The article goes on to say:

"Overall, the military consumes about 1.2 million barrels, or more than 50 million gallons of fuel, each month in Iraq at an average $127.68 a barrel. That works out to about $153 million a month.

Historically, these figures are astounding. In World War II, the average fuel consumption per soldier or Marine was about 1.67 gallons a day; in Iraq, it's 27.3 gallons, according to briefing slides prepared by a Pentagon task force established to review consumption."

The article is careful to say that this is a drop in the bucket compared to world oil consumption...
They have to say that? The American Military is consuming so much oil fighting in Iraq it is important to note they are not disrupting world energy flow...

"More Fight Less Fuel."
more fuel more fight
more fuel less fight
less fight less fuel

Saturday, March 1, 2008

This Oil Is Not Good To Eat

I'm not sure how I feel about this project today.
There are moments when the new thing I learn feels far bigger than anything I expected, and at those moments I think it would be nice to move backward -- to tell the snake, thank you very much but I am not hungry just now. That apple is unappealing, not because anyone ordered or because you hiss in that way that you do -- simply because I am happy enough, looking around at things the way I see them today...

There was a protest today -- in a today ahead of us now -- in Armenia.

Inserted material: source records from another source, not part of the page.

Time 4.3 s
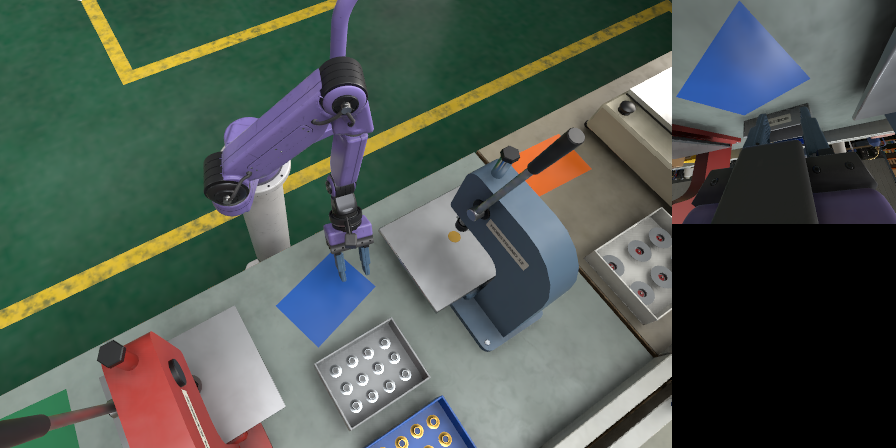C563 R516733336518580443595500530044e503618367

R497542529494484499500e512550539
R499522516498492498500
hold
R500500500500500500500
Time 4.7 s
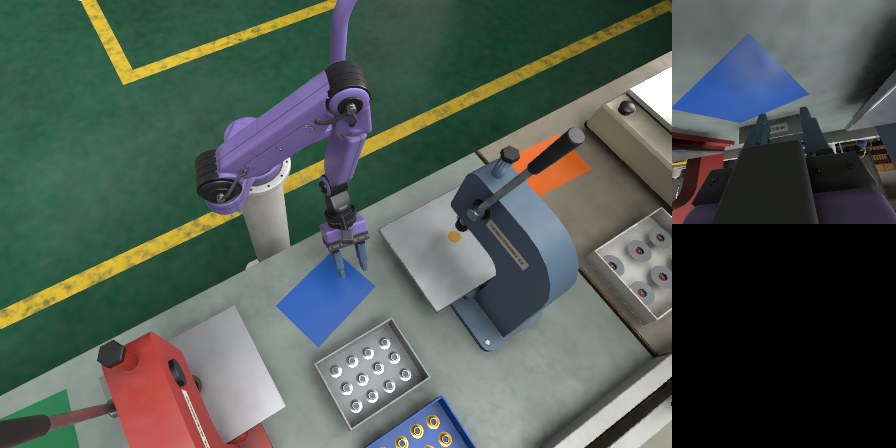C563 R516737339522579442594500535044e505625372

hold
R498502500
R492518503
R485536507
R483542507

There was an election. Some people feel it was rigged. Some people protest. Some people are wounded. The short Reuters story says:

"We were asleep," said one of the protesters who had been keeping an overnight vigil in the square.

"They came and they started to beat us up. They had truncheons," said the man, who showed Reuters a broken finger. He declined to give his name.

The protests had risked destabilising Armenia, a former Soviet republic that lies in a Caucasus mountains region now emerging as an important transit route for oil and gas supplies from the Caspian Sea to world markets.

I didn't know there was oil in Armenia.
I did know there was a genocide there. A million and a half people died.



I've been reading around a little this morning -- often on Wikipedia, which I don't trust in the least -- also on some university sites, which I do tend do believe. One of the things I read said that the difference between the Holocaust and the Armenian Genocide that took place during WWI was that the Holocaust was religious and the Armenian Genocide was political. Hitler is said to have looked to the world's forgetting of the Armenians as supportive evidence that no one would care what he did to the Jews.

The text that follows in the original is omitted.